2. The preparation method according to claim 1, characterized in that, The organic solvent is selected from 1,2-dichloroethane (DCE).
3. The preparation method according to claim 1, characterized in that, The inert atmosphere is either a nitrogen atmosphere or an argon atmosphere.
4. The preparation method according to claim 1, characterized in that, The molar ratio of N-phenyl-7-azaindole, 3-methyl-1,4,2-dioxazol-5-one, [Ru(p-cymene)Cl2]2, AgNTf2 and reaction aids is 1: (1-5): (0.01-0.1): (0.05-0.5): (0.05-1.0).

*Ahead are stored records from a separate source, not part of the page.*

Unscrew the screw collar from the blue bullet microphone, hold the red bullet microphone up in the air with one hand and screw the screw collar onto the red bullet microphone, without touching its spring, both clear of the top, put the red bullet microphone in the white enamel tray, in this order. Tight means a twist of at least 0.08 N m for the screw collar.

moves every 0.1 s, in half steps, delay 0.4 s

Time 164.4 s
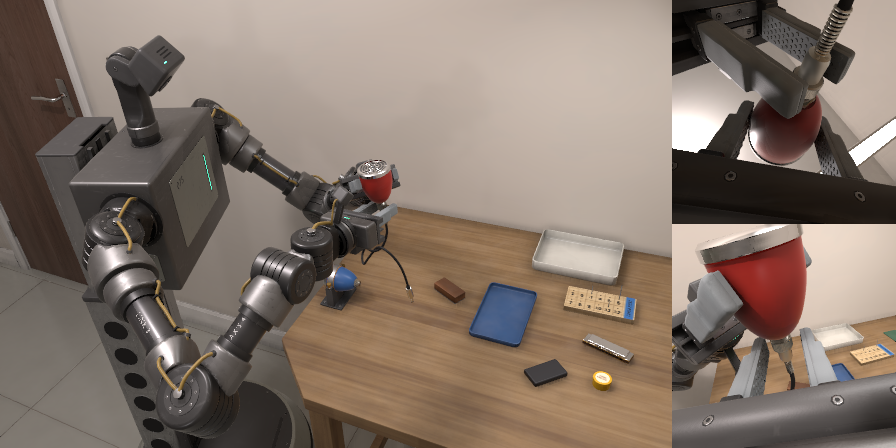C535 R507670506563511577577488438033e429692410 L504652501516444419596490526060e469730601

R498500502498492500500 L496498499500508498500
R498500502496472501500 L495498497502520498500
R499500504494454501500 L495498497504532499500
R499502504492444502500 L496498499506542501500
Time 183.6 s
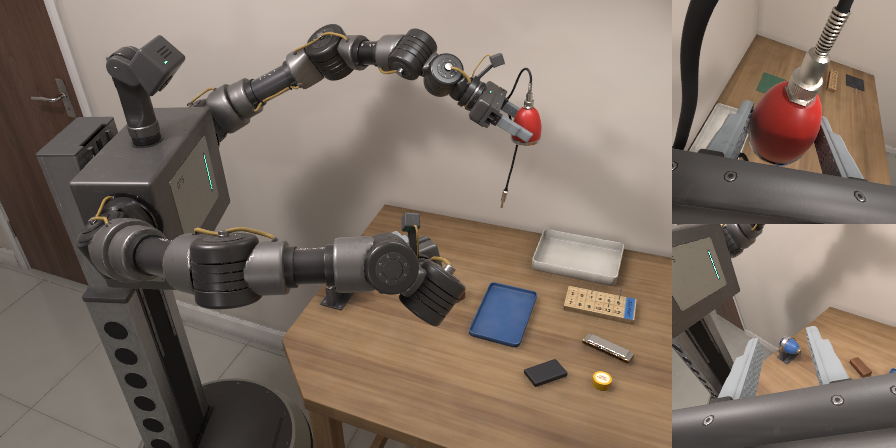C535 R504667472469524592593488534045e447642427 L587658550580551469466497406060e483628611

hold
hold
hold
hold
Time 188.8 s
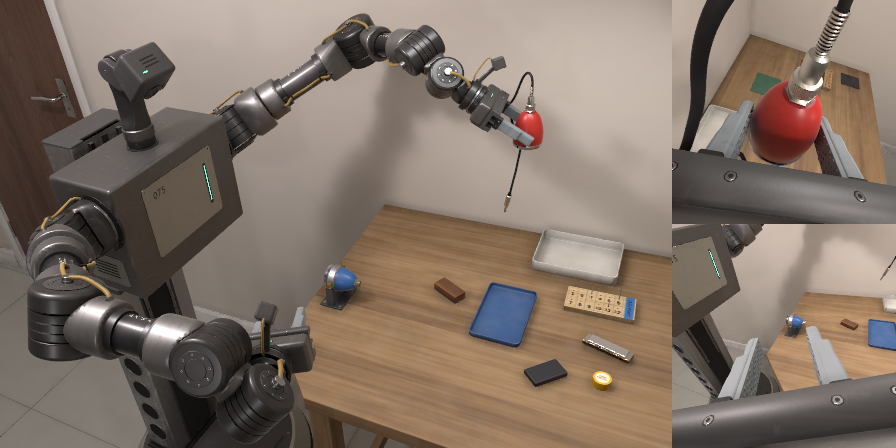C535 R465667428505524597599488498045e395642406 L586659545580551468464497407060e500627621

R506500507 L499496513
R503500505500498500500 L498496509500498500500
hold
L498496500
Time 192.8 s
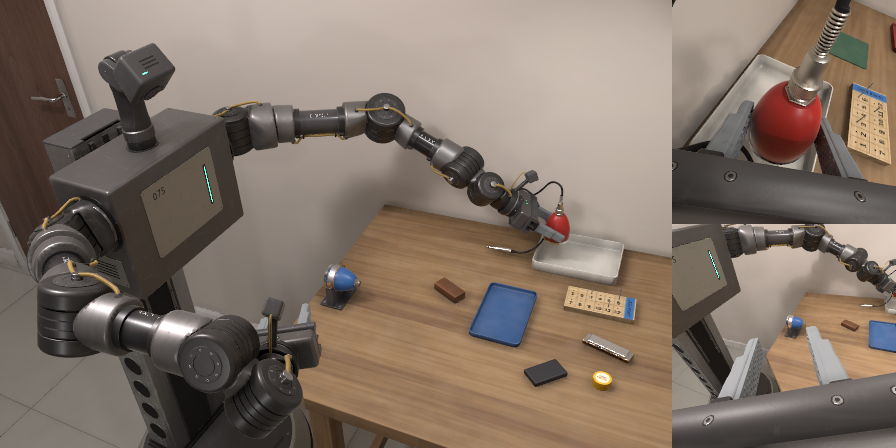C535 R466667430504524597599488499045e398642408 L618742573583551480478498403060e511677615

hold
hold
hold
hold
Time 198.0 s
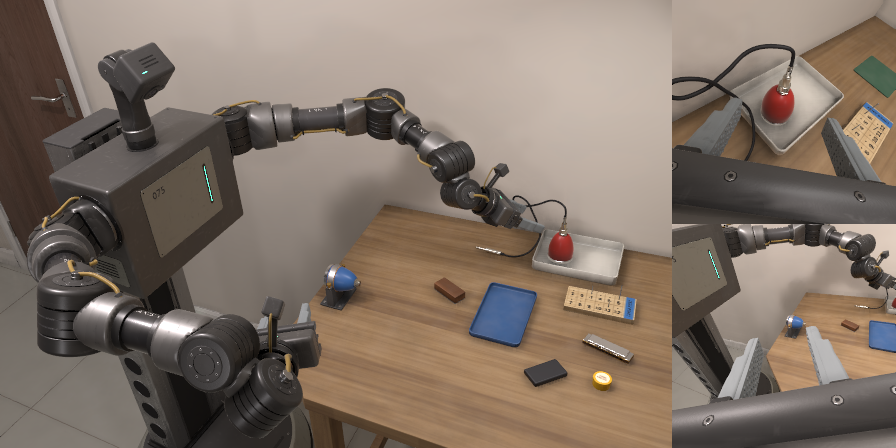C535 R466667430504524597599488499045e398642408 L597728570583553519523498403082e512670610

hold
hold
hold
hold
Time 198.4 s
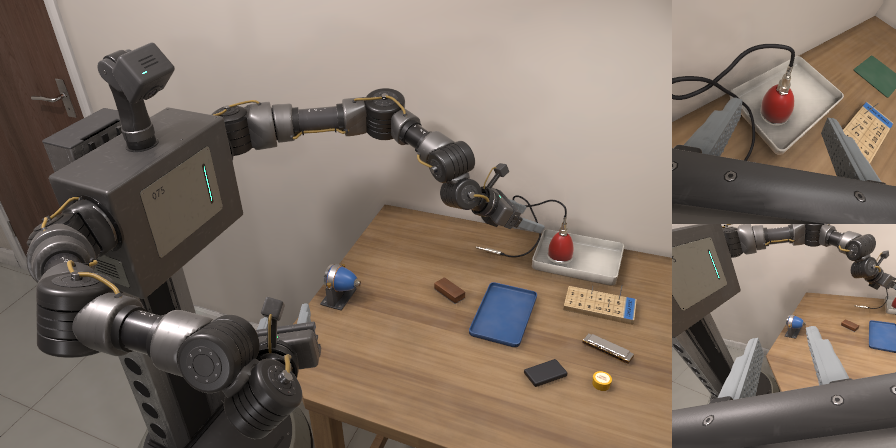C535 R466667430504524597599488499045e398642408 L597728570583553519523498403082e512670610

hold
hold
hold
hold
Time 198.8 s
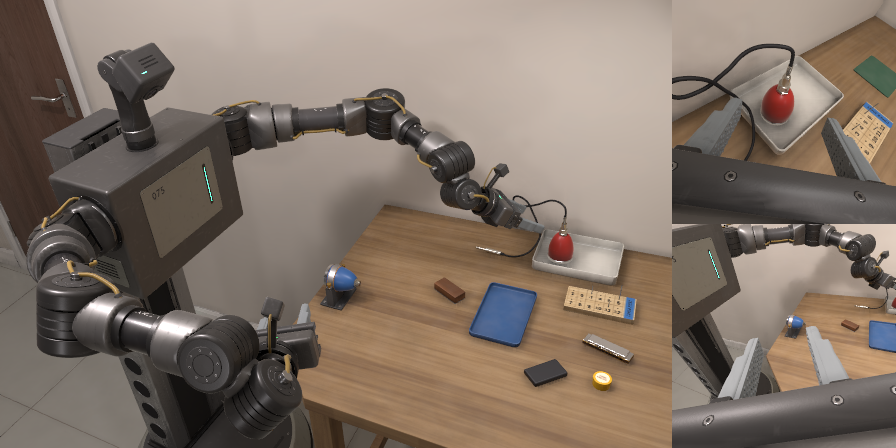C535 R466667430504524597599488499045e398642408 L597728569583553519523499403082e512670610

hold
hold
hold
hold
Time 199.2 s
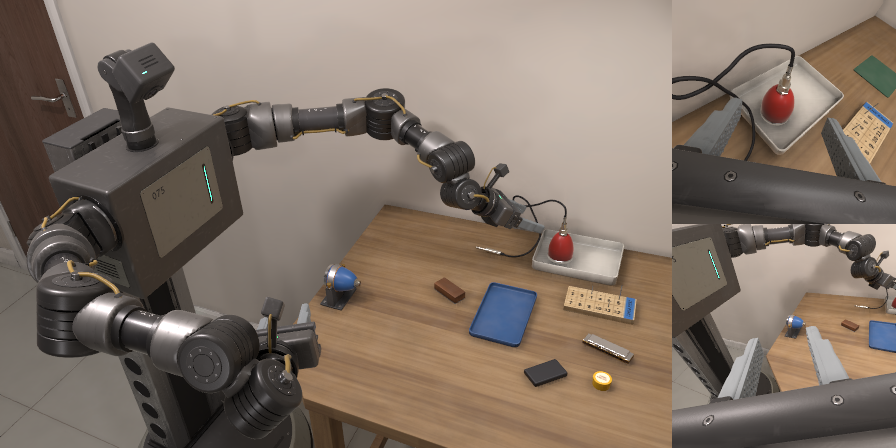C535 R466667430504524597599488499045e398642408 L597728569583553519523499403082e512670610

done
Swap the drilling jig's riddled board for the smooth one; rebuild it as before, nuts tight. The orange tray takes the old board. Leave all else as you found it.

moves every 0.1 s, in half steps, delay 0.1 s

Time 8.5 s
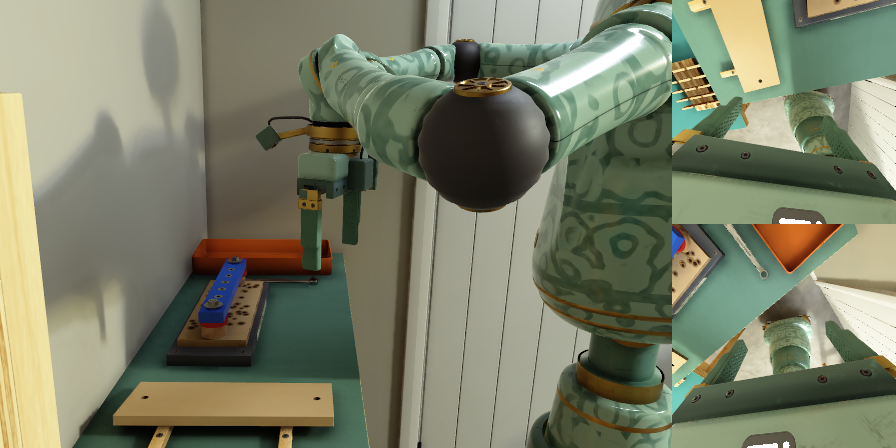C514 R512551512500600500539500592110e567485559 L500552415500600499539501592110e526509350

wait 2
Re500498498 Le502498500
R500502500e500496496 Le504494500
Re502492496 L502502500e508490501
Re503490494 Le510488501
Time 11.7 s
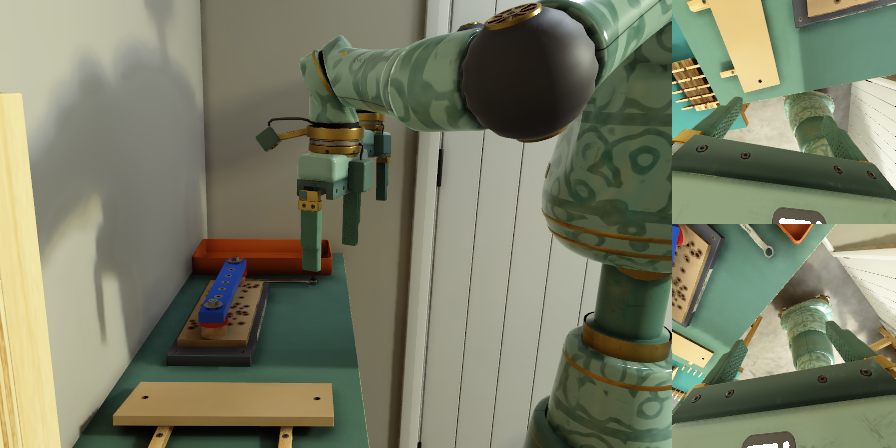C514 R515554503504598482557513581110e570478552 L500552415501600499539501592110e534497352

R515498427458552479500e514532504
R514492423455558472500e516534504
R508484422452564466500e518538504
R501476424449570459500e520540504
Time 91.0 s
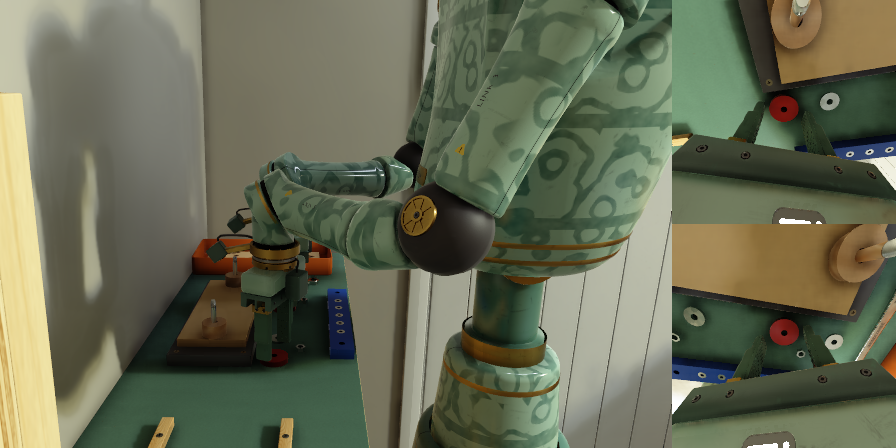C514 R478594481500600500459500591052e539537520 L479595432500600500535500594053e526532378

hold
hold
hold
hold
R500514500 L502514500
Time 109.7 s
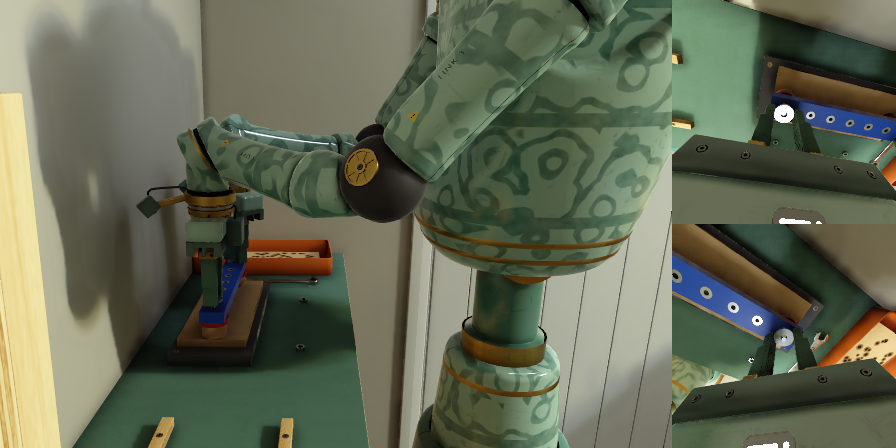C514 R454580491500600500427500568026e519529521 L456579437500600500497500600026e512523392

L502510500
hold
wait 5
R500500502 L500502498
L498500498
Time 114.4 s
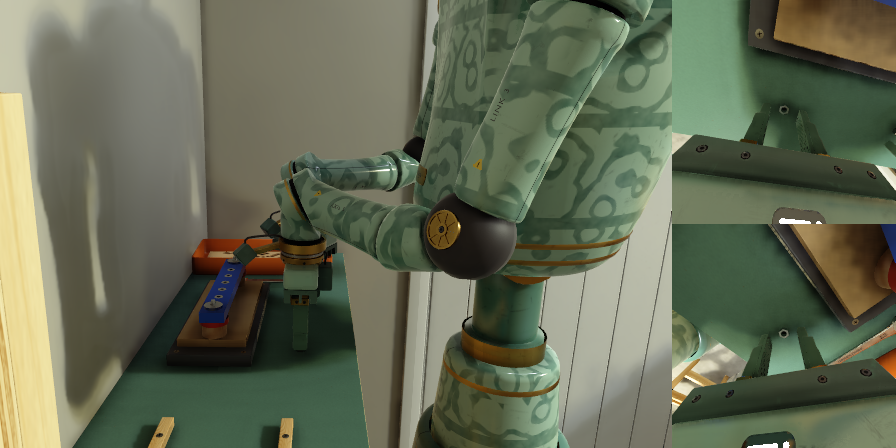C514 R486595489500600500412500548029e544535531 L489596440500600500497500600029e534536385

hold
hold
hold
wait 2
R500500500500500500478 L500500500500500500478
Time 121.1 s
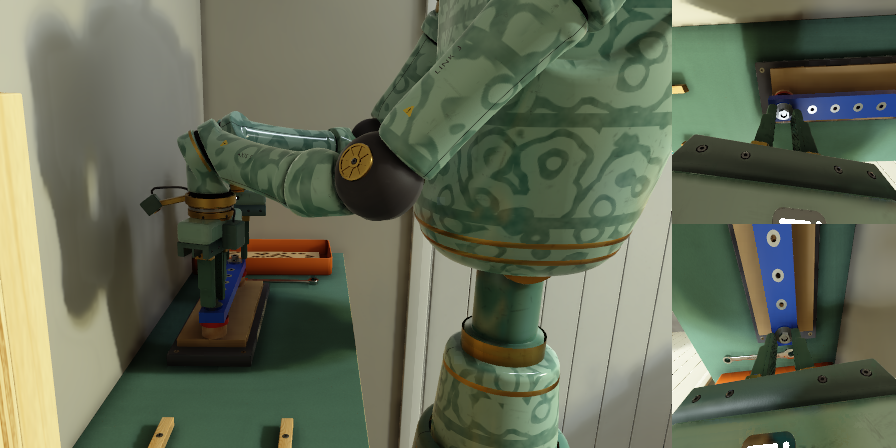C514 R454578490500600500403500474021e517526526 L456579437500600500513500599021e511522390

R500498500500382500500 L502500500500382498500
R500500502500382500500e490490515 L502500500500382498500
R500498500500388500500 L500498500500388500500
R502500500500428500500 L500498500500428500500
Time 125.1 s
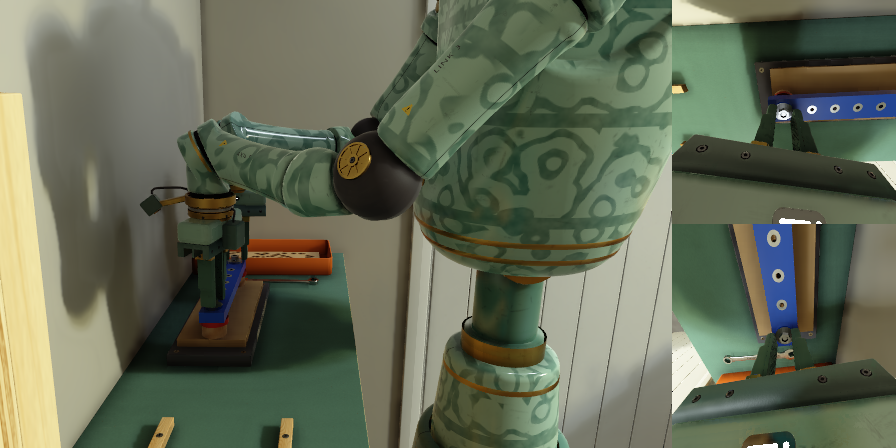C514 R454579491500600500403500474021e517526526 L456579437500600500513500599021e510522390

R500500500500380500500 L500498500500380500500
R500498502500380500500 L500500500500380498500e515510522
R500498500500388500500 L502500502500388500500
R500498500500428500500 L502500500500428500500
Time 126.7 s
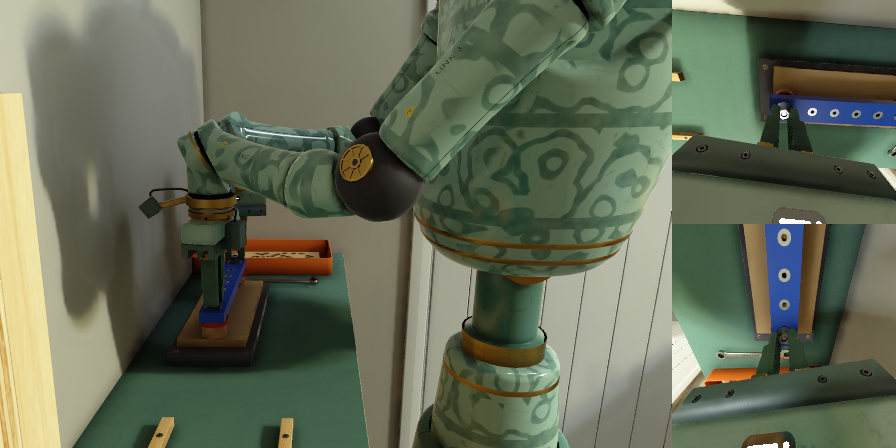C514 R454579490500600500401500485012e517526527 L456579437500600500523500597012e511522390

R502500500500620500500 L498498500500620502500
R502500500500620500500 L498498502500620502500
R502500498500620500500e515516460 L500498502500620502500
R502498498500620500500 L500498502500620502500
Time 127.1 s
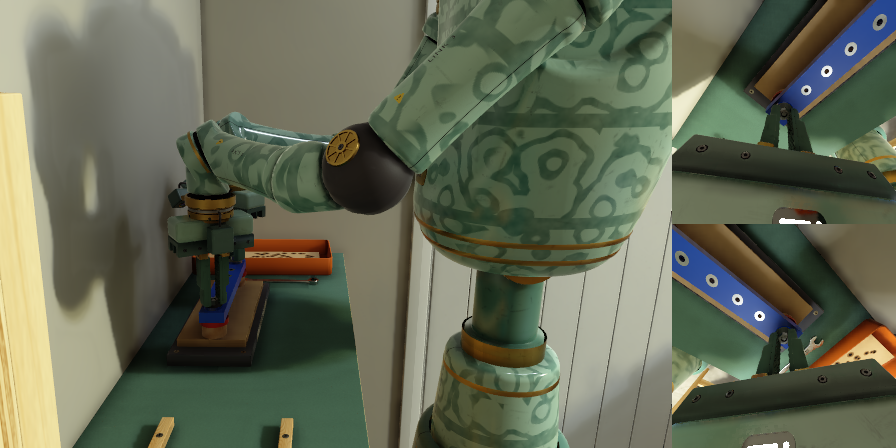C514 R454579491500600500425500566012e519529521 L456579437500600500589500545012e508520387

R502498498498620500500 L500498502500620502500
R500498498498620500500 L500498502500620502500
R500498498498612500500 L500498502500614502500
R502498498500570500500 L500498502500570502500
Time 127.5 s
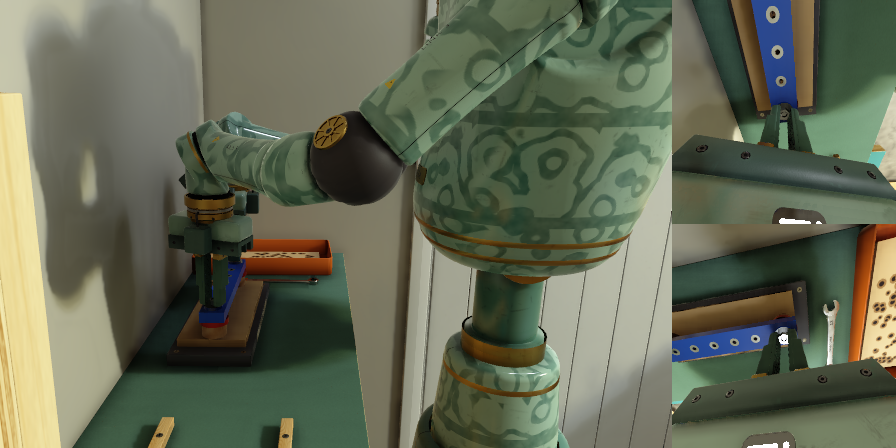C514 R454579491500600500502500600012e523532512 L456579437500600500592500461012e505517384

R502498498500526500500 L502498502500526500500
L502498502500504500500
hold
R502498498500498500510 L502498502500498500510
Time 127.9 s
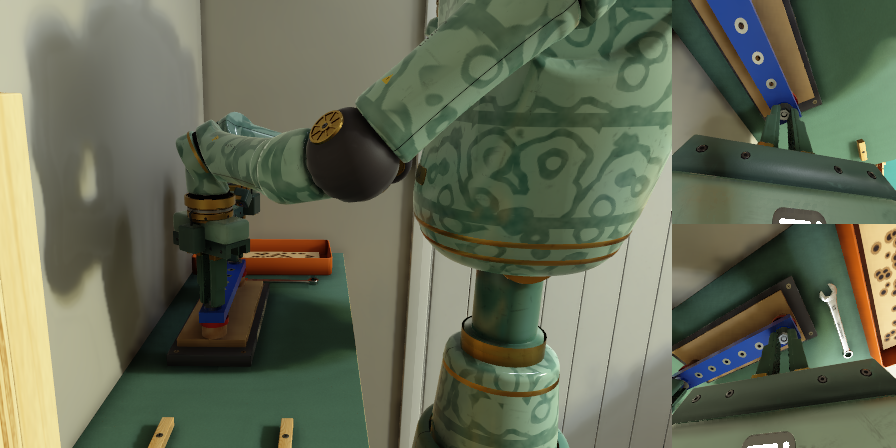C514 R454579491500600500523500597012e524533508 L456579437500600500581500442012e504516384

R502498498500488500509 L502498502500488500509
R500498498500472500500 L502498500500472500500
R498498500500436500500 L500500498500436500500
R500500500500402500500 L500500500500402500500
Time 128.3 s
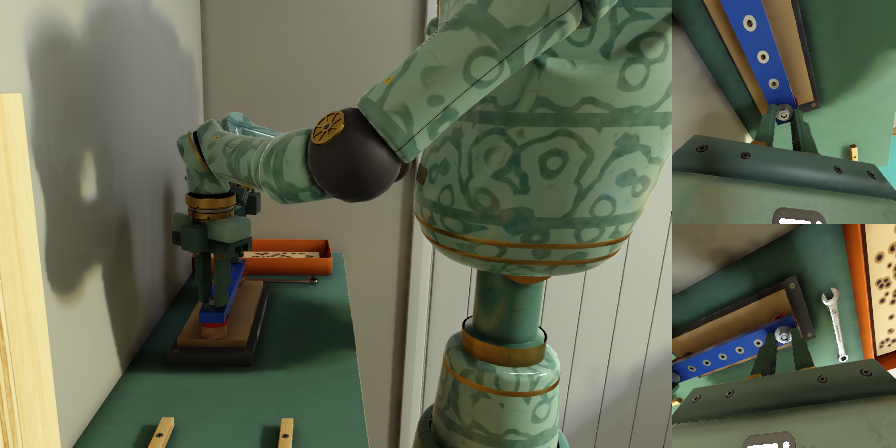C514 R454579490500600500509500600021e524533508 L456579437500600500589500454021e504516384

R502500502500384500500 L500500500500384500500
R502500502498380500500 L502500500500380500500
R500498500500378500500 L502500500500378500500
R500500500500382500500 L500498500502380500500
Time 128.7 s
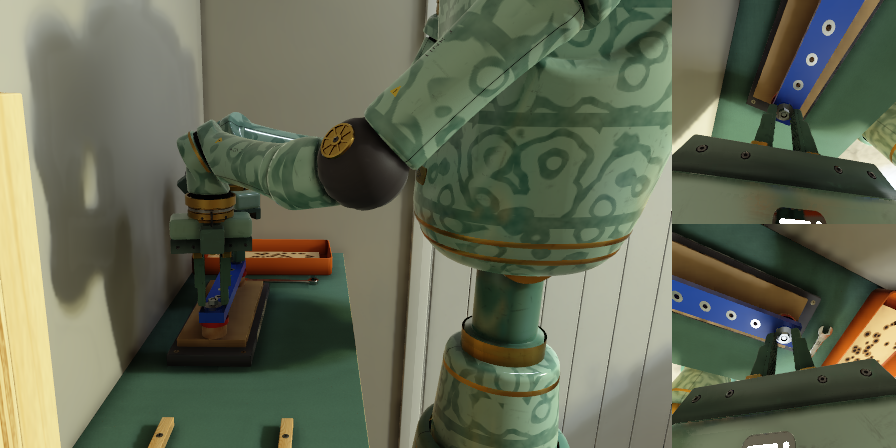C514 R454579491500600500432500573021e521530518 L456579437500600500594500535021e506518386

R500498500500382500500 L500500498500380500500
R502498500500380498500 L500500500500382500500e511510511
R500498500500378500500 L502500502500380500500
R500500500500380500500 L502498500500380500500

5. The preparation method according to claim 4, characterized in that, The molar ratio of N-phenyl-7-azaindole, 3-methyl-1,4,2-dioxazol-5-one, [Ru(p-cymene)Cl2]2, AgNTf2 and reaction aids is 1:2.5:0.05:0.2:0.
5.
6. The preparation method according to claim 1, characterized in that, The reaction temperature was 60℃; the reaction time was 12 hours.
7. The preparation method according to claim 1, characterized in that, The purification process is as follows: the reaction solution is concentrated to dryness and separated by silica gel column chromatography to obtain N-(2-acetamidophenyl)-7-azaindole.